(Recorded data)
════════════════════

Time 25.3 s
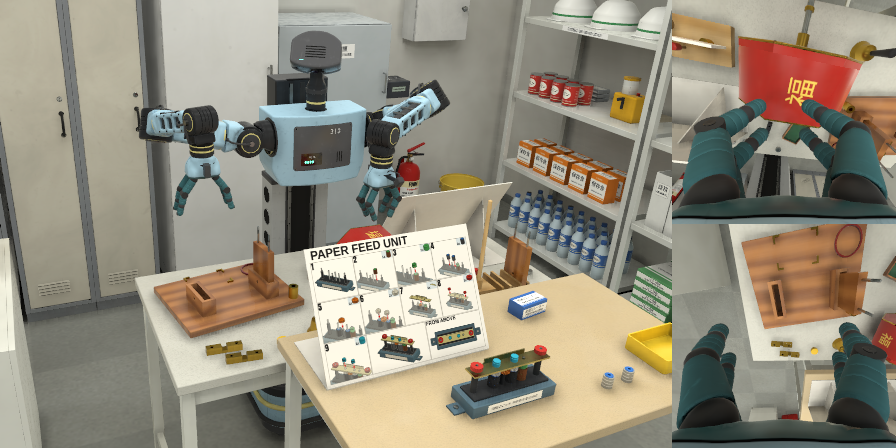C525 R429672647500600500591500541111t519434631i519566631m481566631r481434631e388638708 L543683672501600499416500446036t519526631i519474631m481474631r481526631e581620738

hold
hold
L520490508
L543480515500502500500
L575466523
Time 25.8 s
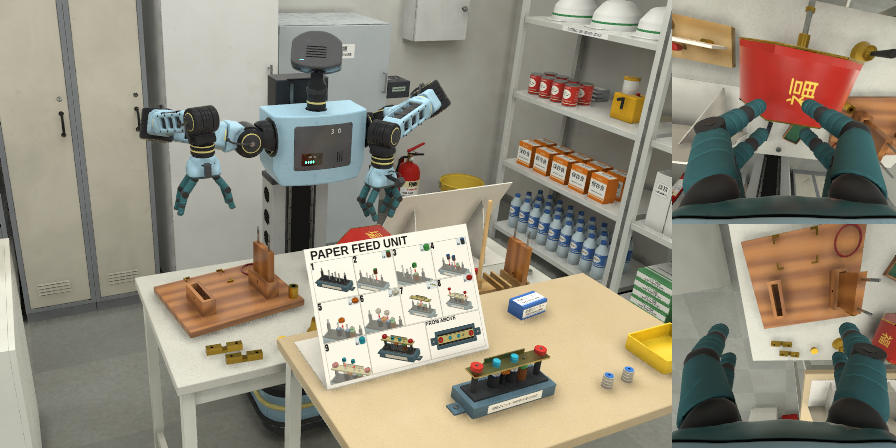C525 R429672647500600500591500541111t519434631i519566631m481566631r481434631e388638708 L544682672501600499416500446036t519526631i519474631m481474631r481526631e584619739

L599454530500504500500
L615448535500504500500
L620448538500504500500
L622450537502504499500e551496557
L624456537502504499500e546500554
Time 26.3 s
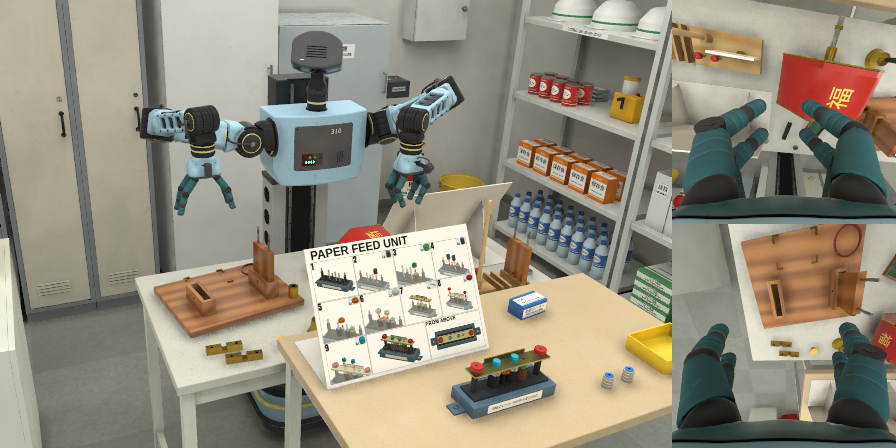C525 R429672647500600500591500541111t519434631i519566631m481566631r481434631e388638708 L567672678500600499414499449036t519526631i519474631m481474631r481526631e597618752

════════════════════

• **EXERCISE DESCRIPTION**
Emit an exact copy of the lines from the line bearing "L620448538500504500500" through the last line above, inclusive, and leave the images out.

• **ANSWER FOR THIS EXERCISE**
L620448538500504500500
L622450537502504499500e551496557
L624456537502504499500e546500554
Time 26.3 s
C525 R429672647500600500591500541111t519434631i519566631m481566631r481434631e388638708 L567672678500600499414499449036t519526631i519474631m481474631r481526631e597618752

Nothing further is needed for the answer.